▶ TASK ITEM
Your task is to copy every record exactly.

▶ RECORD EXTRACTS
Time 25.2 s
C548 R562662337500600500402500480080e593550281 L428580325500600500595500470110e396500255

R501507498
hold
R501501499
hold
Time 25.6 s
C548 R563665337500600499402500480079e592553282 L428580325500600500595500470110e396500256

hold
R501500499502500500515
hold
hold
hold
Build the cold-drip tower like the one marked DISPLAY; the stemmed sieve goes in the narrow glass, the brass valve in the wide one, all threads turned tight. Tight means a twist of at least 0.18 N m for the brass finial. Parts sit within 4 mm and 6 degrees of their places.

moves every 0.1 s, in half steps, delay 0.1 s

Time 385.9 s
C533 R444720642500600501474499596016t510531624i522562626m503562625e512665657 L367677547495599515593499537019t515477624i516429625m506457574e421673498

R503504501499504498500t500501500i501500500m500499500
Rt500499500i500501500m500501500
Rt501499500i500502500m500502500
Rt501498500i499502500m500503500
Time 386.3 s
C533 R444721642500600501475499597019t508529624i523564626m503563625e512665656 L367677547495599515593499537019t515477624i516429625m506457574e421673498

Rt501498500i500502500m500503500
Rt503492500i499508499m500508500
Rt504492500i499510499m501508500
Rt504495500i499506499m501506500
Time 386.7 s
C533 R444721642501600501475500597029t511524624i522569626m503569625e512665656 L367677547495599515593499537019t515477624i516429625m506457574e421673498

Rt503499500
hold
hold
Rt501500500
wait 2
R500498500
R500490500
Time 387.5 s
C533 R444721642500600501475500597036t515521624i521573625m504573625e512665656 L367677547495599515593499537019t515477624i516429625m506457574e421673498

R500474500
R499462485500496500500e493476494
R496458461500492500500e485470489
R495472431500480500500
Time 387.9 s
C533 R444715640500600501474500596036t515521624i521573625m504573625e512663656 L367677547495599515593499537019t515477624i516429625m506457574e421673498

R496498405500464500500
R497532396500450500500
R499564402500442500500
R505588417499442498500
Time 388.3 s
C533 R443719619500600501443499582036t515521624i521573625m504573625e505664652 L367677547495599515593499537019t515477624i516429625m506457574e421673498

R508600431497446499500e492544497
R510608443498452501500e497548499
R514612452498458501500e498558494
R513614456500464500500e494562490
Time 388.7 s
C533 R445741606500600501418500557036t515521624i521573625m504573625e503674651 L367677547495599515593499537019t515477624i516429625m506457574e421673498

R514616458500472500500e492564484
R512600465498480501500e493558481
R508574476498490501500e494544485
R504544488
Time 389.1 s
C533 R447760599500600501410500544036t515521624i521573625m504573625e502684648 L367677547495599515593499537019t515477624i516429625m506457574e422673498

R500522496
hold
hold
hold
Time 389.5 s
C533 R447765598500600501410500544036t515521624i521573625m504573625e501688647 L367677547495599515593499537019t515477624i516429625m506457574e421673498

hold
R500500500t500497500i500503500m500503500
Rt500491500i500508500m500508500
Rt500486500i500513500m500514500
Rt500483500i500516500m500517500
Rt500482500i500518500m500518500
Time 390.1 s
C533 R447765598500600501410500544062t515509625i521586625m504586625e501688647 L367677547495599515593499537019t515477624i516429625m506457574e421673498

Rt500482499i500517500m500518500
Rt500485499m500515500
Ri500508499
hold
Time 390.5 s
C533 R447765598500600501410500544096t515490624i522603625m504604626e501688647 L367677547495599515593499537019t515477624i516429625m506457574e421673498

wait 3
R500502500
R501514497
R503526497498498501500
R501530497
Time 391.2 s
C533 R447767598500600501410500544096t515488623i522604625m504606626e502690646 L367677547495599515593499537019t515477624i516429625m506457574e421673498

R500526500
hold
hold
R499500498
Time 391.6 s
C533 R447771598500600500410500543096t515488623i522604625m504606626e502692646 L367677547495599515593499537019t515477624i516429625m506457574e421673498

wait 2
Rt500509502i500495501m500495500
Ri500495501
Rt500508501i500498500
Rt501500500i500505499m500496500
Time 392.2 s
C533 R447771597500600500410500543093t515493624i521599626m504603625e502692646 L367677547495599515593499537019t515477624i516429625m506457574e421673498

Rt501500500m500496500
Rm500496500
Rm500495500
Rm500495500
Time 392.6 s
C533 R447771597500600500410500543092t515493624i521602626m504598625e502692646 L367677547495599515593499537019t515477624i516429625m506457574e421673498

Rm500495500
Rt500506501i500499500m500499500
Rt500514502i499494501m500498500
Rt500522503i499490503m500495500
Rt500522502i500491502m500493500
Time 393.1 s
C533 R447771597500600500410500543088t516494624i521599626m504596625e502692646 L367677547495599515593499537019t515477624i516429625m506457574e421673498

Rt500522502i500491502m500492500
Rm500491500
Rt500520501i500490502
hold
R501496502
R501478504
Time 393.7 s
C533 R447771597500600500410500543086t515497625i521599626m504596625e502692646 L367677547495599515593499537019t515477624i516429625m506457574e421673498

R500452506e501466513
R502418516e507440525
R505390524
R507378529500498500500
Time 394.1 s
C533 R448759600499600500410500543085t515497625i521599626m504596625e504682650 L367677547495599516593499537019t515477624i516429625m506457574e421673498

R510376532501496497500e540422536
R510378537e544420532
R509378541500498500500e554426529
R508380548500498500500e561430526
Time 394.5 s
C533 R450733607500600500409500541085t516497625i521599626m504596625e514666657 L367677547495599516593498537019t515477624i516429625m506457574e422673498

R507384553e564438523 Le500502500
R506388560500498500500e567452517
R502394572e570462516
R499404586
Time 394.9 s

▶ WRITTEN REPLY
Time 25.2 s
C548 R562662337500600500402500480080e593550281 L428580325500600500595500470110e396500255

R501507498
hold
R501501499
hold
Time 25.6 s
C548 R563665337500600499402500480079e592553282 L428580325500600500595500470110e396500256

hold
R501500499502500500515
hold
hold
hold
Build the cold-drip tower like the one marked DISPLAY; the stemmed sieve goes in the narrow glass, the brass valve in the wide one, all threads turned tight. Tight means a twist of at least 0.18 N m for the brass finial. Parts sit within 4 mm and 6 degrees of their places.

moves every 0.1 s, in half steps, delay 0.1 s

Time 385.9 s
C533 R444720642500600501474499596016t510531624i522562626m503562625e512665657 L367677547495599515593499537019t515477624i516429625m506457574e421673498

R503504501499504498500t500501500i501500500m500499500
Rt500499500i500501500m500501500
Rt501499500i500502500m500502500
Rt501498500i499502500m500503500
Time 386.3 s
C533 R444721642500600501475499597019t508529624i523564626m503563625e512665656 L367677547495599515593499537019t515477624i516429625m506457574e421673498

Rt501498500i500502500m500503500
Rt503492500i499508499m500508500
Rt504492500i499510499m501508500
Rt504495500i499506499m501506500
Time 386.7 s
C533 R444721642501600501475500597029t511524624i522569626m503569625e512665656 L367677547495599515593499537019t515477624i516429625m506457574e421673498

Rt503499500
hold
hold
Rt501500500
wait 2
R500498500
R500490500
Time 387.5 s
C533 R444721642500600501475500597036t515521624i521573625m504573625e512665656 L367677547495599515593499537019t515477624i516429625m506457574e421673498

R500474500
R499462485500496500500e493476494
R496458461500492500500e485470489
R495472431500480500500
Time 387.9 s
C533 R444715640500600501474500596036t515521624i521573625m504573625e512663656 L367677547495599515593499537019t515477624i516429625m506457574e421673498

R496498405500464500500
R497532396500450500500
R499564402500442500500
R505588417499442498500
Time 388.3 s
C533 R443719619500600501443499582036t515521624i521573625m504573625e505664652 L367677547495599515593499537019t515477624i516429625m506457574e421673498

R508600431497446499500e492544497
R510608443498452501500e497548499
R514612452498458501500e498558494
R513614456500464500500e494562490
Time 388.7 s
C533 R445741606500600501418500557036t515521624i521573625m504573625e503674651 L367677547495599515593499537019t515477624i516429625m506457574e421673498

R514616458500472500500e492564484
R512600465498480501500e493558481
R508574476498490501500e494544485
R504544488
Time 389.1 s
C533 R447760599500600501410500544036t515521624i521573625m504573625e502684648 L367677547495599515593499537019t515477624i516429625m506457574e422673498

R500522496
hold
hold
hold
Time 389.5 s
C533 R447765598500600501410500544036t515521624i521573625m504573625e501688647 L367677547495599515593499537019t515477624i516429625m506457574e421673498

hold
R500500500t500497500i500503500m500503500
Rt500491500i500508500m500508500
Rt500486500i500513500m500514500
Rt500483500i500516500m500517500
Rt500482500i500518500m500518500
Time 390.1 s
C533 R447765598500600501410500544062t515509625i521586625m504586625e501688647 L367677547495599515593499537019t515477624i516429625m506457574e421673498

Rt500482499i500517500m500518500
Rt500485499m500515500
Ri500508499
hold
Time 390.5 s
C533 R447765598500600501410500544096t515490624i522603625m504604626e501688647 L367677547495599515593499537019t515477624i516429625m506457574e421673498

wait 3
R500502500
R501514497
R503526497498498501500
R501530497
Time 391.2 s
C533 R447767598500600501410500544096t515488623i522604625m504606626e502690646 L367677547495599515593499537019t515477624i516429625m506457574e421673498

R500526500
hold
hold
R499500498
Time 391.6 s
C533 R447771598500600500410500543096t515488623i522604625m504606626e502692646 L367677547495599515593499537019t515477624i516429625m506457574e421673498

wait 2
Rt500509502i500495501m500495500
Ri500495501
Rt500508501i500498500
Rt501500500i500505499m500496500
Time 392.2 s
C533 R447771597500600500410500543093t515493624i521599626m504603625e502692646 L367677547495599515593499537019t515477624i516429625m506457574e421673498

Rt501500500m500496500
Rm500496500
Rm500495500
Rm500495500
Time 392.6 s
C533 R447771597500600500410500543092t515493624i521602626m504598625e502692646 L367677547495599515593499537019t515477624i516429625m506457574e421673498

Rm500495500
Rt500506501i500499500m500499500
Rt500514502i499494501m500498500
Rt500522503i499490503m500495500
Rt500522502i500491502m500493500
Time 393.1 s
C533 R447771597500600500410500543088t516494624i521599626m504596625e502692646 L367677547495599515593499537019t515477624i516429625m506457574e421673498

Rt500522502i500491502m500492500
Rm500491500
Rt500520501i500490502
hold
R501496502
R501478504
Time 393.7 s
C533 R447771597500600500410500543086t515497625i521599626m504596625e502692646 L367677547495599515593499537019t515477624i516429625m506457574e421673498

R500452506e501466513
R502418516e507440525
R505390524
R507378529500498500500
Time 394.1 s
C533 R448759600499600500410500543085t515497625i521599626m504596625e504682650 L367677547495599516593499537019t515477624i516429625m506457574e421673498

R510376532501496497500e540422536
R510378537e544420532
R509378541500498500500e554426529
R508380548500498500500e561430526
Time 394.5 s
C533 R450733607500600500409500541085t516497625i521599626m504596625e514666657 L367677547495599516593498537019t515477624i516429625m506457574e422673498

R507384553e564438523 Le500502500
R506388560500498500500e567452517
R502394572e570462516
R499404586
Time 394.9 s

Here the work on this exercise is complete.